Surrendering My Rights
Surrendering My Rights
This isn’t just about stumbling blocks. It’s way bigger than that.
Paul is surrendering his
right to eat the on-sale meat
right to “be strong”
right to get married
right to get paid $$
right to his ethnic and cultural identity and practice as a Jew
And he isn’t reluctant to do so.
He’s listing these things out, not to impress his awesomeness on the Corinthians. “Look how great my sacrifices are.”
No!
Look how great the gospel is.
But it isn’t simply because self-sacrifice is inherently worthy. It is all for the Goal:
For the Gospel:
For the Gospel:
That is, in particular: “that some may be saved.”
And when they are saved, Paul gets to “share with them in its blessings.”
Paul is eager, even desparate. He is like a man addicted. He has a fever… and the only cure… is more gospel! More people calling on the name of Jesus. More sinners getting rescued. More lost being found.
I think he gets twitchy if he hasn’t seen someone get baptized recently. That eagerness. That expectation!!!
Paul says “I’ll do anything to see that happen again!” I’ll give up my preferences, and conveniences, and rights, and privileges, and liberties and freedom… just in the hopes that “some may be saved.”
Am I willing to rearrange my life in order to save some?
Let’s define “some”.
Maybe if it’s like 1000s?
How about 100s?
2? 3 people? How much would I rearrange, reorder my life in order to save 2 or 3 people.
What am I willing to sacrifice?
My Christian freedom?
My worship preferences?
My relationships?
My finances?
My identity?
The answer, in general, is “no.”
I prioritize my relationships… and then I try to work in “gospel focus” in and around my new relational commitments. Husband first. Dad first. Work first. Then priority hobbies. Then I’ll sneak my “gospel duty” in around the edges.
How radically broken are my priorities!!!?
I can say “good for you, Paul.”
But I hear Paul challenging me to “follow him as he follows Christ.” “Be imitators of me” he says. He is challenging the people of Corinth to love that big. To prioritize the gospel that radically. To give all, to run as athletes, discipling the body, the self, the appetites the everything towards winning the prize.
I can feel guilty. I can feel like a terrible Christian.
But I think we need to ask ourselves why we don’t do that.
What if this were us?
22 To the weak I became weak, that I might win the weak. I have become all things to all people, that by all means I might save some.
We aren’t “addicted” to leading people to Jesus… because that isn’t something we experience that often. Maybe we have a story from back in high school… or college. People who lead people to Jesus regularly get addicted to it.

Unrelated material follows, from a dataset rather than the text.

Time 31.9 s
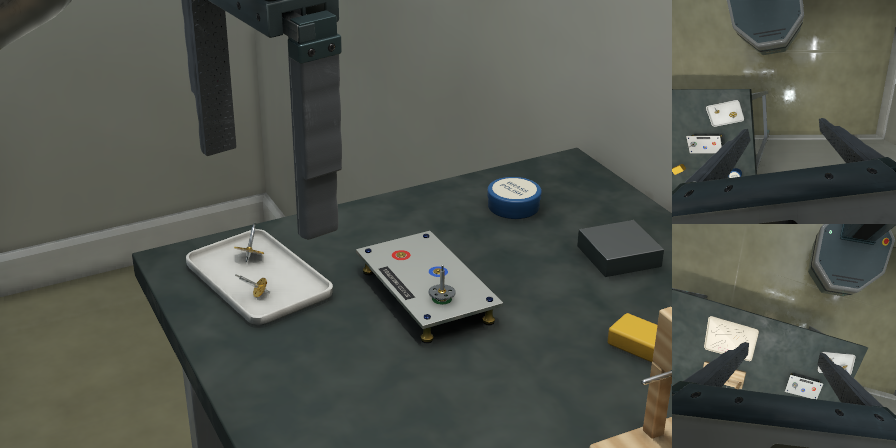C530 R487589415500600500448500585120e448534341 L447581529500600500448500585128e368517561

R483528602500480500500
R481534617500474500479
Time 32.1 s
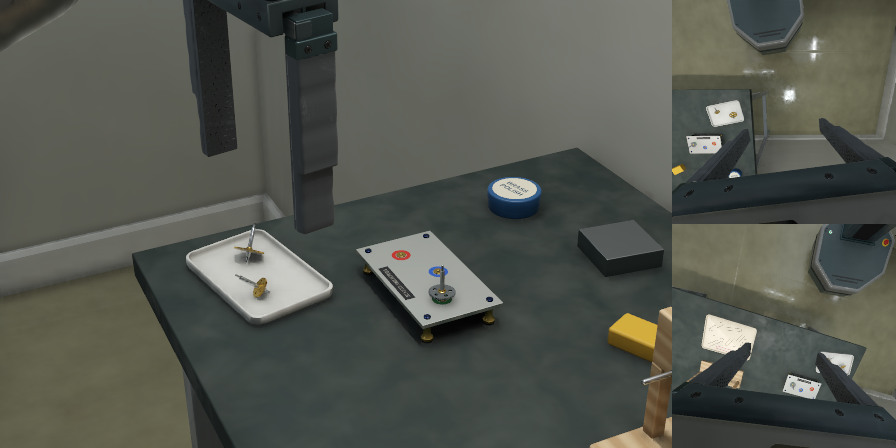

I want that in me. I’ll be honest, I don’t feel it yet. And I haven’t yet restructured and reoriented my life to this degree.
And church, let’s be honest, we haven’t yet structured and restructured our church this way. We have begun… but we aren’t there yet.
What is your level of expectation of seeing someone come to saving faith in Jesus this morning?
Low.
How motivated are you to do something about that?
If your answer is “I’ll do anything” Let’s talk.
If your answer is “not much”… I hear you. I understand. I think you and I are missing out on the very best life. On the most abundant, on the most rewarding.
Jesus paints a picture of the party in heaven, the celebration when one sinner repents and is saved. They get it.
May God give us a taste, remind us of the power, the beauty of his gospel to rescue and redeem even the most broken, the most sinful, the most lost.
And then, may we never be satisfied with “status quo” again. May we, church, be willing to put everything on the line.
Just to save “some.”
That’s the very heart of God. That is the love of Christ. That is what He did for me. What He did for you.
That’s the race we are running. Let’s run to the finish!